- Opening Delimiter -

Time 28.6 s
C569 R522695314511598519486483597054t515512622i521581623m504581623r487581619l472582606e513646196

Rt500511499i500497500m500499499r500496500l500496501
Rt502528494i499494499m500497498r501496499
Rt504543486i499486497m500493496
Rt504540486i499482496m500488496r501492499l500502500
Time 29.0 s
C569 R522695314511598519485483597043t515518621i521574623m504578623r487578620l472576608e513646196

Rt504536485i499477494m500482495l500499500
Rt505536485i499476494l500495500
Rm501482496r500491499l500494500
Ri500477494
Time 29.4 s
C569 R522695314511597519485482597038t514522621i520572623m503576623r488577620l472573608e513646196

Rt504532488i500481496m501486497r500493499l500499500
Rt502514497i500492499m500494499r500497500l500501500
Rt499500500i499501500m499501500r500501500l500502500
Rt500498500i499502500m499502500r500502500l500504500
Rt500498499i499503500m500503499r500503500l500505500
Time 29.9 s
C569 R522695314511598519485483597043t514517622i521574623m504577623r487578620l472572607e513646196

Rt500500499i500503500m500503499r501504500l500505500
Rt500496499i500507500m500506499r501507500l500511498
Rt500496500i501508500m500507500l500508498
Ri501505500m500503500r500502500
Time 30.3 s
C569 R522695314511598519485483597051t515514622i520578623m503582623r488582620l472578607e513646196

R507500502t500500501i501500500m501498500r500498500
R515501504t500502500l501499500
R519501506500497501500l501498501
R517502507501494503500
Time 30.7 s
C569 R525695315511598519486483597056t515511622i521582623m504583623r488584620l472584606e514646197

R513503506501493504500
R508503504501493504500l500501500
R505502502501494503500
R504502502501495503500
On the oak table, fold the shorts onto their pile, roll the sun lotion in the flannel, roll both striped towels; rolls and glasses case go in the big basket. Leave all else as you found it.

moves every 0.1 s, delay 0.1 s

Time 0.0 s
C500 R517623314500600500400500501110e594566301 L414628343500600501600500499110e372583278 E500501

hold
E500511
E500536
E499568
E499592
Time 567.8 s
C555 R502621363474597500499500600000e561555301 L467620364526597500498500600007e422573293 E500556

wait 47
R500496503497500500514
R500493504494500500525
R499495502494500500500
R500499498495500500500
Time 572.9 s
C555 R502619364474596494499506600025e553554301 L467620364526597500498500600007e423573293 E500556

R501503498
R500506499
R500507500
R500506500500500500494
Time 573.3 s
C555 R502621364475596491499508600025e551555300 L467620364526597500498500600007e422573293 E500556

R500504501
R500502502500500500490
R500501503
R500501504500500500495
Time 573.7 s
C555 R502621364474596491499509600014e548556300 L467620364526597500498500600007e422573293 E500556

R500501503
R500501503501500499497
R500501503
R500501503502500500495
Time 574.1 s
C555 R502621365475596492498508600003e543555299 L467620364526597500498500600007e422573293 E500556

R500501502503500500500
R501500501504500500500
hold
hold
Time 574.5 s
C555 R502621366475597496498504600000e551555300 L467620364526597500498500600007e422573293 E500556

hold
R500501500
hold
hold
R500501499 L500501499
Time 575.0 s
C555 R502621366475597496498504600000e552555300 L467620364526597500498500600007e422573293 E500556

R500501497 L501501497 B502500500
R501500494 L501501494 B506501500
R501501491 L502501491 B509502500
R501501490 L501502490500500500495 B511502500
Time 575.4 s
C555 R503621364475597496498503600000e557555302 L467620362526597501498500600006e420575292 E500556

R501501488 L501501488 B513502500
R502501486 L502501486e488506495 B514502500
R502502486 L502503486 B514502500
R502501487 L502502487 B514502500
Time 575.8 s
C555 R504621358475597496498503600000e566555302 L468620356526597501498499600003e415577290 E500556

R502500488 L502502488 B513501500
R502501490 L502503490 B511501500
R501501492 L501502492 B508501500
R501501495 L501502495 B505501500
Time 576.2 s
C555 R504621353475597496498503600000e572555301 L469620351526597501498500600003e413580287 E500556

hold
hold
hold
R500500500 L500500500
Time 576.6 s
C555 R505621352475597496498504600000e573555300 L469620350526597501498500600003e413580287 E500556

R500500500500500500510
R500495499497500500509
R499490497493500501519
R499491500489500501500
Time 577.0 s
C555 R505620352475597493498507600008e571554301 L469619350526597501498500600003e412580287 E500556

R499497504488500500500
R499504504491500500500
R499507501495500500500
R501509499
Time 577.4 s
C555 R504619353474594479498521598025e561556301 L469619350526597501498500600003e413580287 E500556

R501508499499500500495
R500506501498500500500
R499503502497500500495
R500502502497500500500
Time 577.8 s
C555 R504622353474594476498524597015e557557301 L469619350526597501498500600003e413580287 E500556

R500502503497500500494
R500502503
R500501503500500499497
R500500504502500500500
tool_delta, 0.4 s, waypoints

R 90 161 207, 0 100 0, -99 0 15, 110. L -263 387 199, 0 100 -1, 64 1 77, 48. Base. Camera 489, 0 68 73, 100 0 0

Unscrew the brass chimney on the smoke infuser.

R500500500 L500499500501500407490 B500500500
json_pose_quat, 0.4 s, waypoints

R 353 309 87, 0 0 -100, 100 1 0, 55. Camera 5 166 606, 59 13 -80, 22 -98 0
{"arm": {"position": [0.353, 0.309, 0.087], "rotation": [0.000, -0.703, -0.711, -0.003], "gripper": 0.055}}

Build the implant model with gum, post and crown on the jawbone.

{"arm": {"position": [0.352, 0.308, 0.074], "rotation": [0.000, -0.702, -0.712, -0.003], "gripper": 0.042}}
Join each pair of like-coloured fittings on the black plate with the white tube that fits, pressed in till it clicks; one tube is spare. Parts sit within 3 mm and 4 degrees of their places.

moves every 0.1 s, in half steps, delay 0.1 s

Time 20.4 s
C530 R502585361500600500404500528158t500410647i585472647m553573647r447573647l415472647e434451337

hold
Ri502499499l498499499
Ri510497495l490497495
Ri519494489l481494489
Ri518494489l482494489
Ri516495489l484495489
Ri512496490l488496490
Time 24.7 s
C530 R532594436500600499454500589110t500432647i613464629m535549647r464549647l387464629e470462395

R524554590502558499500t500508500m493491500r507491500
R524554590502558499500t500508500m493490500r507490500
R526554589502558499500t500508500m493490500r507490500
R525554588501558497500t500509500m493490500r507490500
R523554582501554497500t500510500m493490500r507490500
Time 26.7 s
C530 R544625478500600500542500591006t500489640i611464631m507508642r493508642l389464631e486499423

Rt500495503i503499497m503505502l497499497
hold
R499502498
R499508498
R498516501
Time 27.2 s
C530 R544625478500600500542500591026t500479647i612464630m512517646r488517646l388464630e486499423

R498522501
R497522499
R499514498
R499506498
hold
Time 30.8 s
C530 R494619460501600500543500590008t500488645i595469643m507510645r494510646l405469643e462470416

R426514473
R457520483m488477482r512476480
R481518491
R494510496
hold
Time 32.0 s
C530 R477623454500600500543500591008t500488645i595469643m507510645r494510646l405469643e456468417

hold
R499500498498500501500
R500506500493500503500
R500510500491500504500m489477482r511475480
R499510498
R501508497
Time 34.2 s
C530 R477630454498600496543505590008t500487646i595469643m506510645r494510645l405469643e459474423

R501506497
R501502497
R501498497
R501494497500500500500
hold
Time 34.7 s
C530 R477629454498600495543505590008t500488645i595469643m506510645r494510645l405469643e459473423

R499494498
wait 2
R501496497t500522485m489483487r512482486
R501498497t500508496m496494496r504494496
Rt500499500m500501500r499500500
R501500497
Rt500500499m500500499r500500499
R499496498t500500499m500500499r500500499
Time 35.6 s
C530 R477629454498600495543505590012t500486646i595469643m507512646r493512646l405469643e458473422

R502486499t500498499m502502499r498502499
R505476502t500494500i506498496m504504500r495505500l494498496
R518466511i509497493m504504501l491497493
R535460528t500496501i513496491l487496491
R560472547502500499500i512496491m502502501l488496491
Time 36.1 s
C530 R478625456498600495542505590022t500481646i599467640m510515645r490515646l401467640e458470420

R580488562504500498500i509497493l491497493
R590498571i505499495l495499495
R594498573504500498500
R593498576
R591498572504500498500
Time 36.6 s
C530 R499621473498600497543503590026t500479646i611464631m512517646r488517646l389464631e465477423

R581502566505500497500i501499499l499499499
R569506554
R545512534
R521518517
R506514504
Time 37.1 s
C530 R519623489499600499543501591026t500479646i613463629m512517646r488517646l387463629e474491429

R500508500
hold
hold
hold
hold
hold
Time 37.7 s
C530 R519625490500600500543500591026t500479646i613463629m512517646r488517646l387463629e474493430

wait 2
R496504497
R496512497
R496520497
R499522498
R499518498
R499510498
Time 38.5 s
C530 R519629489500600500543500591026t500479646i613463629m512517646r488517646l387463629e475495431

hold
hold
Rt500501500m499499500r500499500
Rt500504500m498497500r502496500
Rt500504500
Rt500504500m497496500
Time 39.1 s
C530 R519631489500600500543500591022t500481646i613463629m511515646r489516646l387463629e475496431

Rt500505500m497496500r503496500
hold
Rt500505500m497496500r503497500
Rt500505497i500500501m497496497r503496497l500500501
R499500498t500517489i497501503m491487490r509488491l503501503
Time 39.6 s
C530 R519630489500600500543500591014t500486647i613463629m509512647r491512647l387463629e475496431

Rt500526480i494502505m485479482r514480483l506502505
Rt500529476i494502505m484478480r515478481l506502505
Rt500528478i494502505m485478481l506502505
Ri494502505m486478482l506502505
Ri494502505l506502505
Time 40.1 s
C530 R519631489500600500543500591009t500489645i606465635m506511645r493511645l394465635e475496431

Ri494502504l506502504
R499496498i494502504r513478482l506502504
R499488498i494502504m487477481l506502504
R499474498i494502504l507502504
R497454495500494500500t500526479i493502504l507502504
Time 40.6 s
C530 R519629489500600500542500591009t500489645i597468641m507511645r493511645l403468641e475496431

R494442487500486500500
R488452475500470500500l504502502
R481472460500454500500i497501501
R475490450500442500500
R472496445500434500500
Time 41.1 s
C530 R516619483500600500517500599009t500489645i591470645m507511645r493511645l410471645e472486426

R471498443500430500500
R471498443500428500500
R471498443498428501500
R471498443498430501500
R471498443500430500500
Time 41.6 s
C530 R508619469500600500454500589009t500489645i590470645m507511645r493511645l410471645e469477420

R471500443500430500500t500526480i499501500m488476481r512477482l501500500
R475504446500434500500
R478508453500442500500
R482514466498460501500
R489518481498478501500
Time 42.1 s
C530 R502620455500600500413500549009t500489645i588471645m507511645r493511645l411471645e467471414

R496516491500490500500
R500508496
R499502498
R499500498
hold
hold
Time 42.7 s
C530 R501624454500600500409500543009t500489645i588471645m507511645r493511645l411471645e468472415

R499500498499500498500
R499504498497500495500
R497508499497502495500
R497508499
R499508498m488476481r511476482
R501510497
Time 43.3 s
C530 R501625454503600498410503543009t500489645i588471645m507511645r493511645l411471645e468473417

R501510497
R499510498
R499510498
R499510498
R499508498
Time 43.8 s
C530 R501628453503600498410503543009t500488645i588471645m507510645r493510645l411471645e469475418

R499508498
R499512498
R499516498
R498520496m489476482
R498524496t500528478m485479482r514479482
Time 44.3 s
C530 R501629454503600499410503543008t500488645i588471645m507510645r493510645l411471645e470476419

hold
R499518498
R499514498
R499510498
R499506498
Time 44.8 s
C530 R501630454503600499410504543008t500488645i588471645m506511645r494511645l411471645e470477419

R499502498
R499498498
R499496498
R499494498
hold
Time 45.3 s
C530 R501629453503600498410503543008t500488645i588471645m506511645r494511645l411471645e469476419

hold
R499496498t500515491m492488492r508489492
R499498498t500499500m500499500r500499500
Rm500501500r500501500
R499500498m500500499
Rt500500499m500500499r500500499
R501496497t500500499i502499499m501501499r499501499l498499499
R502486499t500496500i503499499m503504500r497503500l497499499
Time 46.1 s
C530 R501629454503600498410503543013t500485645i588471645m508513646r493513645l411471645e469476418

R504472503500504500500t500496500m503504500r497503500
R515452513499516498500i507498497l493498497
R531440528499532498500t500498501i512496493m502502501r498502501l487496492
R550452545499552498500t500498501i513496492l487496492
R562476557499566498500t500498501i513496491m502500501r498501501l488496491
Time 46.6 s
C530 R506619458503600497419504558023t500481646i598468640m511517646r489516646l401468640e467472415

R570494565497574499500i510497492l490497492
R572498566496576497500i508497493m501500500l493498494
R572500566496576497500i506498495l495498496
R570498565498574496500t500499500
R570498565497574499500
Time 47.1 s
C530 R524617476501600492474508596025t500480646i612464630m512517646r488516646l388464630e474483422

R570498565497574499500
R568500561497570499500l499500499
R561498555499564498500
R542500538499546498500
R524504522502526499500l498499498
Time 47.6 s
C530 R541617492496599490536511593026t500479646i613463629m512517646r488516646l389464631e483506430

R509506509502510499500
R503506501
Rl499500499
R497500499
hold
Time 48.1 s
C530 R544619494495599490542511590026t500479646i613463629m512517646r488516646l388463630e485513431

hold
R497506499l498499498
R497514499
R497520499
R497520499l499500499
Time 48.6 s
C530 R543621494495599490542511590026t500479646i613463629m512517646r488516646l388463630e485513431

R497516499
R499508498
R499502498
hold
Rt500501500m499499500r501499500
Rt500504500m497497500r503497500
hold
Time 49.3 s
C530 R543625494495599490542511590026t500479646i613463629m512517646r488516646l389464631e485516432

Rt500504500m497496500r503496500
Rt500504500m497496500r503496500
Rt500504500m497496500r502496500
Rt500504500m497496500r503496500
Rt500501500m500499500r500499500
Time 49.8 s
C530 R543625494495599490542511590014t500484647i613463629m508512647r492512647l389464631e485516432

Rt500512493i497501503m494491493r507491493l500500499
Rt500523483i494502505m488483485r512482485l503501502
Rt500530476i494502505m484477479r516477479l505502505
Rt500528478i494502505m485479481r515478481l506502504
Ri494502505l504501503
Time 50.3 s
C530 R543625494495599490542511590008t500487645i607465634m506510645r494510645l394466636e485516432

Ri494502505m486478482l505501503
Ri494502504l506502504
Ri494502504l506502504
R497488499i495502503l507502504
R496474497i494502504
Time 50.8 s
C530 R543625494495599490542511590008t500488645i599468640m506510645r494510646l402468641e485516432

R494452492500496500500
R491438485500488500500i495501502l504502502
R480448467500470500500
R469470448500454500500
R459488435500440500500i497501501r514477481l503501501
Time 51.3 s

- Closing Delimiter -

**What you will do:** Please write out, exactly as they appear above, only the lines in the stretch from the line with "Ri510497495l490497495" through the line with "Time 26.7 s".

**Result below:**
Ri510497495l490497495
Ri519494489l481494489
Ri518494489l482494489
Ri516495489l484495489
Ri512496490l488496490
Time 24.7 s
C530 R532594436500600499454500589110t500432647i613464629m535549647r464549647l387464629e470462395

R524554590502558499500t500508500m493491500r507491500
R524554590502558499500t500508500m493490500r507490500
R526554589502558499500t500508500m493490500r507490500
R525554588501558497500t500509500m493490500r507490500
R523554582501554497500t500510500m493490500r507490500
Time 26.7 s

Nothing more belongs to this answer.